La Boîte à lettres: 35 ans de lutte à l’analphabétisme et à la pauvreté

La Boîte à lettres: 35 ans de lutte à l’analphabétisme et à la pauvreté
(Photo : Jean Laramée - Le Courrier du Sud)

La Boîte à lettres (BAL) de Longueuil célèbre cette année ses 35 ans d’alphabétisation populaire auprès jeunes de 16 à 25 ans. Pour l’occasion, l’organisme tenait une soirée festive le 27 juin et présentait une nouvelle murale collective réalisée par Korb, Dose Culture et des participants, ainsi que son projet d’aménagement d’un studio d’enregistrement dès l’automne, pour permettre aux jeunes de s’exprimer par l’écrit et de stimuler leur créativité.

Depuis 35 ans, la BAL favorise et revendique une éducation émancipatrice et inclusive. Elle contribue à la transformation sociale en s’attaquant aux inégalités vécues par des jeunes sous-scolarisés par la sensibilisation, l’intervention et la mobilisation.

En 2010, l’organisme publiait une plaquette intitulée Le système d’éducation et les milieux défavorisés: un miroir fidèle des inégalités sociales. Puis, cette année, un chercheur de l’UdeM publiait une étude concluant que «la structure des écoles secondaires contribue à reproduire les inégalités sociales».

«Ce n’est pas un hasard si les jeunes analphabètes que nous recevons proviennent de classes populaires et ont presque tous et toutes été placés en classes spéciales», souligne Charlotte Gilbert, intervenante et responsable aux communications de la BAL.

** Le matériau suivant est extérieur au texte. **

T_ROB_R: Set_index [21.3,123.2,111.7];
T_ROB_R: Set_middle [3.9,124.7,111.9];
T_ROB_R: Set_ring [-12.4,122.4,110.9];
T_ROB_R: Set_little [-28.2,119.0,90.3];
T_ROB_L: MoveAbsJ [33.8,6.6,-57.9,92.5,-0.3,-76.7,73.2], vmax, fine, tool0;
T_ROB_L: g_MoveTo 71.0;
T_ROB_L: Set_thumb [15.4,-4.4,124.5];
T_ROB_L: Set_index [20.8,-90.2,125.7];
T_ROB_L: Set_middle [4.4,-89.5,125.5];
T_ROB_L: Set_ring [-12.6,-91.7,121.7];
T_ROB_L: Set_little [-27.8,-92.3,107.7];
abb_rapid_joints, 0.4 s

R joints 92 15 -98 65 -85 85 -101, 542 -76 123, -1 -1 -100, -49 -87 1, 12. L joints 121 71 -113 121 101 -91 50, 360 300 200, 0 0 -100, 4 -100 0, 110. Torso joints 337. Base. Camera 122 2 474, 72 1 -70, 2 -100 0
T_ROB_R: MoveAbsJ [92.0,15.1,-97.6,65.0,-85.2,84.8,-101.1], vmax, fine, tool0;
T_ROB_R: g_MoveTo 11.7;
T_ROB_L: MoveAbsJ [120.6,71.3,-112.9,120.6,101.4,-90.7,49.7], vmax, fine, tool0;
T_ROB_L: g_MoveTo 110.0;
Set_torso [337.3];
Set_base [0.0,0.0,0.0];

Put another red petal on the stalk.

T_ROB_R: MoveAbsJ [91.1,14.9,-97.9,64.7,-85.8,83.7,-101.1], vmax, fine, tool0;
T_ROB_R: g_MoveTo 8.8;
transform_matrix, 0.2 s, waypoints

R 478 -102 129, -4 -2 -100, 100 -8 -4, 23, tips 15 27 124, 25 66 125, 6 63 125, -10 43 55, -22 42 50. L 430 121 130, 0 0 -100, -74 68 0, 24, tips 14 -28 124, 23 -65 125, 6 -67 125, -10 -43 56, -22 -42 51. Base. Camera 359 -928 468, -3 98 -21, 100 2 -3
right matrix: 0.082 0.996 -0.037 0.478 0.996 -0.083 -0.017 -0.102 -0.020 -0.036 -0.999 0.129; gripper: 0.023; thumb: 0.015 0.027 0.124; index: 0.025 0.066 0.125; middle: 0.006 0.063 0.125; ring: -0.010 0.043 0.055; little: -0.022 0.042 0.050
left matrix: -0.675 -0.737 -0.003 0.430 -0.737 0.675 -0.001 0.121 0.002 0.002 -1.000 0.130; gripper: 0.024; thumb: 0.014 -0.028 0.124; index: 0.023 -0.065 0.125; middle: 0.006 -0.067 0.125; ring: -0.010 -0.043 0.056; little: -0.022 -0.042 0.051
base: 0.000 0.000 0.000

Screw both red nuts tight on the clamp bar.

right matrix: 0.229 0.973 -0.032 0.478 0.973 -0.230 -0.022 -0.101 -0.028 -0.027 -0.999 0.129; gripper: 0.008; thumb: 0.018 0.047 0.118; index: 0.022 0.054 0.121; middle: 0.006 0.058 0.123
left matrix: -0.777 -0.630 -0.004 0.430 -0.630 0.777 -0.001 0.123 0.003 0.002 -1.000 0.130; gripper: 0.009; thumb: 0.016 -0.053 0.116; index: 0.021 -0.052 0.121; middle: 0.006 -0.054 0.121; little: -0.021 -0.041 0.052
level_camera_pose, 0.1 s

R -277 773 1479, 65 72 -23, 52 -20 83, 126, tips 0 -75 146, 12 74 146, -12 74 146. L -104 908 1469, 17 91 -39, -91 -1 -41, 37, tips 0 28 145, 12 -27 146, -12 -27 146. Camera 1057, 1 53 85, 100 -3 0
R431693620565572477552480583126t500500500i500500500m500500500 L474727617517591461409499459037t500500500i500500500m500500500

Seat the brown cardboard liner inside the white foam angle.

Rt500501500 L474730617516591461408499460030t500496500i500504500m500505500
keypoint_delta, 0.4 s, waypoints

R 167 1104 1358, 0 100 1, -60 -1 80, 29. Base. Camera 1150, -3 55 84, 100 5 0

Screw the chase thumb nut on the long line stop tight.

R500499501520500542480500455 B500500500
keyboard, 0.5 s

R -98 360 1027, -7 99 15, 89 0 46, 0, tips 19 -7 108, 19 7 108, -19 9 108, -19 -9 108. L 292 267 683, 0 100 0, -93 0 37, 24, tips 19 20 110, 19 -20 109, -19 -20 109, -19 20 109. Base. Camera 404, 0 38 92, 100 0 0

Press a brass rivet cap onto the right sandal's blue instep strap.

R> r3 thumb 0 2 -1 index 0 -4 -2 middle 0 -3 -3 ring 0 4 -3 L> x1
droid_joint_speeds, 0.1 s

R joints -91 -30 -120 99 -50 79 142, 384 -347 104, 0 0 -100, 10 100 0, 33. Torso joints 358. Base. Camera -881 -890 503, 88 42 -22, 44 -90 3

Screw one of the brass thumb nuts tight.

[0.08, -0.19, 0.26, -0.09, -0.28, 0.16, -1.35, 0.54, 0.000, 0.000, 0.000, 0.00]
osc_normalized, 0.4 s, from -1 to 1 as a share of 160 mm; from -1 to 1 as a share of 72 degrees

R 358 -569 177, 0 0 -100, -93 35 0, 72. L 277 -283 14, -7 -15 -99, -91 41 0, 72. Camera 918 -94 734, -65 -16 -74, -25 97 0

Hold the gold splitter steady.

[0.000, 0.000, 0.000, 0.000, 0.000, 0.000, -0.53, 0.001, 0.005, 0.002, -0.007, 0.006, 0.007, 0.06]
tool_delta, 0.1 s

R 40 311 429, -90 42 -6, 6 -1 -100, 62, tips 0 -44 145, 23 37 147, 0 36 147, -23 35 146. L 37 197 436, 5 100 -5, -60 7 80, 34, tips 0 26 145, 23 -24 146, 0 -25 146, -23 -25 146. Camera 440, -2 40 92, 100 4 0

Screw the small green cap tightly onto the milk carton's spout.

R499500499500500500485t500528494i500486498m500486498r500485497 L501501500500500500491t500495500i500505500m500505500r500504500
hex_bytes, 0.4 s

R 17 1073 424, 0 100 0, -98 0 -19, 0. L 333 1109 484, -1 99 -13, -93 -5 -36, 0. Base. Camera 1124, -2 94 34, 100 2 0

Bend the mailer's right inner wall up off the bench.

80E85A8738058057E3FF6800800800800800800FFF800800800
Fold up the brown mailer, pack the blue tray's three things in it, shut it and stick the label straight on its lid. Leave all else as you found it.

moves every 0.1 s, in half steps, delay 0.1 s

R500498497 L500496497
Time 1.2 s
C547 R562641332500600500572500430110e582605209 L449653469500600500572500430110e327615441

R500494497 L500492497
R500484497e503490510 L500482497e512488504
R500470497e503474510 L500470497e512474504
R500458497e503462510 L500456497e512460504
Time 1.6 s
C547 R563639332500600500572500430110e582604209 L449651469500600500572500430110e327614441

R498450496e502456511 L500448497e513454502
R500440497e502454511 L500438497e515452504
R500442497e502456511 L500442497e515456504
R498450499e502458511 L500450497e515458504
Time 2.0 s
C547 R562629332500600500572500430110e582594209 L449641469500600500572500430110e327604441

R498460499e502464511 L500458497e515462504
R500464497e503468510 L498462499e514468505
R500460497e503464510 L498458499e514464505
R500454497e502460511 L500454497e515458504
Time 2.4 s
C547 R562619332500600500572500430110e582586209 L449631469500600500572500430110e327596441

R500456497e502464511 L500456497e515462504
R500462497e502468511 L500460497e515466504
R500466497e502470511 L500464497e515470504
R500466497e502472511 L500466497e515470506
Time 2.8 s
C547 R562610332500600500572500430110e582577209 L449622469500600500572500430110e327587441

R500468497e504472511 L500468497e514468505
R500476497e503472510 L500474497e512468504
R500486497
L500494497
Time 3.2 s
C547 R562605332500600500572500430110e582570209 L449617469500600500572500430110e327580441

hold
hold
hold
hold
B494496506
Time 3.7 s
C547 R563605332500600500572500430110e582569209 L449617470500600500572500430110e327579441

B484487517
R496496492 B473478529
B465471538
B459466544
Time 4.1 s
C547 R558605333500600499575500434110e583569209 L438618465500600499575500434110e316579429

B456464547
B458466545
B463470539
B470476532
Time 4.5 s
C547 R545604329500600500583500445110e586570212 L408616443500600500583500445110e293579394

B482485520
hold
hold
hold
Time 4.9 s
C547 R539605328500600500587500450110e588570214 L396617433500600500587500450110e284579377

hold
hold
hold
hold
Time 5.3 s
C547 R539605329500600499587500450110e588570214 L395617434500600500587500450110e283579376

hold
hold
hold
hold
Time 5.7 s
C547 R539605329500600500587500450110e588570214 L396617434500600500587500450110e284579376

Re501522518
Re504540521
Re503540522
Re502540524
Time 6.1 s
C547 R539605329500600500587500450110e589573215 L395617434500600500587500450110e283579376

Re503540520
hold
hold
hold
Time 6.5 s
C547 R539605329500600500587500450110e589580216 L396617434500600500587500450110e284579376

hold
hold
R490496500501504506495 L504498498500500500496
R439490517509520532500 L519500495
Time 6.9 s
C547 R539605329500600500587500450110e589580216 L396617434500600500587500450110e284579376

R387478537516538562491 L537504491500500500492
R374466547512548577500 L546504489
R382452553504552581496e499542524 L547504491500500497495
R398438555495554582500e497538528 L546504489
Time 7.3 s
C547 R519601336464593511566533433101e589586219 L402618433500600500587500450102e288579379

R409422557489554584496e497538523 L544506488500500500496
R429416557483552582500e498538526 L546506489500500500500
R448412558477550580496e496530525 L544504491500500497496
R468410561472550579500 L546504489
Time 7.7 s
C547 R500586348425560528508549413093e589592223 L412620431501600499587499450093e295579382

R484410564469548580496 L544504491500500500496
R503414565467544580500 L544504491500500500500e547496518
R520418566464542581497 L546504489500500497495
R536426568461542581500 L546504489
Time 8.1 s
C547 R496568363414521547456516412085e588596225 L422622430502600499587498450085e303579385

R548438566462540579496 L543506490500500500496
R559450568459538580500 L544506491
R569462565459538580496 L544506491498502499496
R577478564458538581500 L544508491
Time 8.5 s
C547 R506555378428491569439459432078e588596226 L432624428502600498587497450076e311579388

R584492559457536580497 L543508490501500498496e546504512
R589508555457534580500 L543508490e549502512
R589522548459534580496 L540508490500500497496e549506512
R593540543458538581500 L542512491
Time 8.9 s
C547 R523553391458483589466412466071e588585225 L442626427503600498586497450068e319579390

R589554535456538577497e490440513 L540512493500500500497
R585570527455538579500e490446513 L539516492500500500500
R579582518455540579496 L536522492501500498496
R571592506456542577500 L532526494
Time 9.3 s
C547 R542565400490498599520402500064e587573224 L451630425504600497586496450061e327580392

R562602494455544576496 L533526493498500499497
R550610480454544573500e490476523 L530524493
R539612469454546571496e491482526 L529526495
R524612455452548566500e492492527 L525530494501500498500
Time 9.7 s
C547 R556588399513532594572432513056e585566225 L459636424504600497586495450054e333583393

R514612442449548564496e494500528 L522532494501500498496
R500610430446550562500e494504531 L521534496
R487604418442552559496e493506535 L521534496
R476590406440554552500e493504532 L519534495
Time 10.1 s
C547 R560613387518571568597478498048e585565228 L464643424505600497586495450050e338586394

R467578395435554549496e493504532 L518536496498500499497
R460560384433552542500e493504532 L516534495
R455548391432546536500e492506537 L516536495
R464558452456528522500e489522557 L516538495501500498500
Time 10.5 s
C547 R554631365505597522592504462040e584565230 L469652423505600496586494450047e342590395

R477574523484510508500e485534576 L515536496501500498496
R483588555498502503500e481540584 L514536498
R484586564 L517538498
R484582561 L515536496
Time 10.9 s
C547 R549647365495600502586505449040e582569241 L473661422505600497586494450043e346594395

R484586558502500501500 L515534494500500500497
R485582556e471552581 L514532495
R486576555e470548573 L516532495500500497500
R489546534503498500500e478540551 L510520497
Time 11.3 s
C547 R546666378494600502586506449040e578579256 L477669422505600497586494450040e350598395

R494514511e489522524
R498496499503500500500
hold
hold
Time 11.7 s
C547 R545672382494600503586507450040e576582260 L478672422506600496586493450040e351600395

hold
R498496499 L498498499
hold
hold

La BAL rappelle qu’au Québec, l’État oblige tous les enfants à fréquenter l’école jusqu’à 16 ans, mais que s’ils fréquentent les classes spéciales (système en parallèle du secteur régulier), ils en ressortent sans qu’on leur ait offert les mêmes possibilités d’avenir qu’au régulier, les classes spéciales ne donnant pas de diplôme (DES) à la fin du parcours.

«Les classes spéciales, c’est comme une condamnation, lance Marc-André Blondin, participant de la BAL. On se fait mettre de côté et étiqueter comme un délinquant. Quand on sait qu’on n’aura pas de diplôme, c’est là qu’on fait des faux choix comme la petite criminalité.»

«Quand on sait qu’on n’aura pas de diplôme, ce n’est pas nous qui décrochons, c’est l’école qui a décroché de nous», ajoute Steve, ancien participant de la BAL.

«Pour lutter contre l’analphabétisme, il faut lutter contre la pauvreté», soutient Françoise Lefebvre, responsable à la coordination et au financement de la BAL.